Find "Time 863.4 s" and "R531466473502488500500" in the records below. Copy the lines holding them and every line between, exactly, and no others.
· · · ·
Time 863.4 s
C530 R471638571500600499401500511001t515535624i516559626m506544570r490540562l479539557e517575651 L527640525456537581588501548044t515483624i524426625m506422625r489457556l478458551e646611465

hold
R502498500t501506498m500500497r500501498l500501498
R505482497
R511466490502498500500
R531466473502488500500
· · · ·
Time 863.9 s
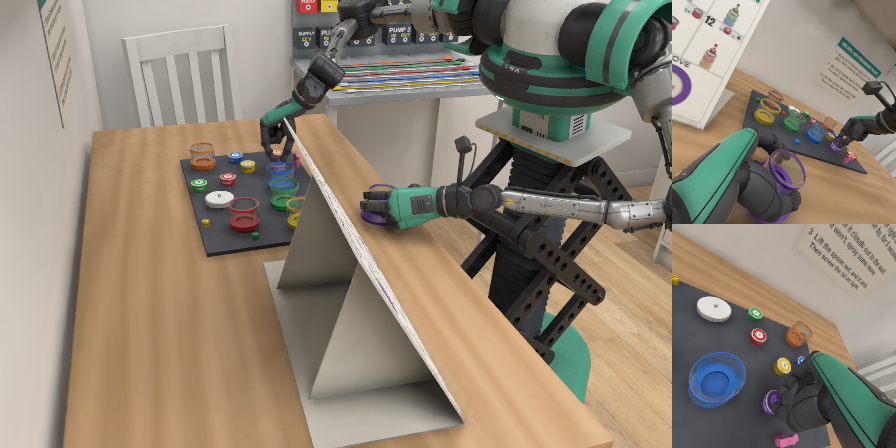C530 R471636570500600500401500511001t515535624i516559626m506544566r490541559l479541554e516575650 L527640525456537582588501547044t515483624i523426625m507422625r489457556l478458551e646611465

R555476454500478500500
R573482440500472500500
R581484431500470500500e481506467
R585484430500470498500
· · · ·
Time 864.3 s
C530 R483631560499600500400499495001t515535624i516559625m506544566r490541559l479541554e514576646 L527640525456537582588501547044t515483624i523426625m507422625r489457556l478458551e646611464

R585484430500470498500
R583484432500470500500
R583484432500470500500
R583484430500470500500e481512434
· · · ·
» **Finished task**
Time 863.4 s
C530 R471638571500600499401500511001t515535624i516559626m506544570r490540562l479539557e517575651 L527640525456537581588501548044t515483624i524426625m506422625r489457556l478458551e646611465

hold
R502498500t501506498m500500497r500501498l500501498
R505482497
R511466490502498500500
R531466473502488500500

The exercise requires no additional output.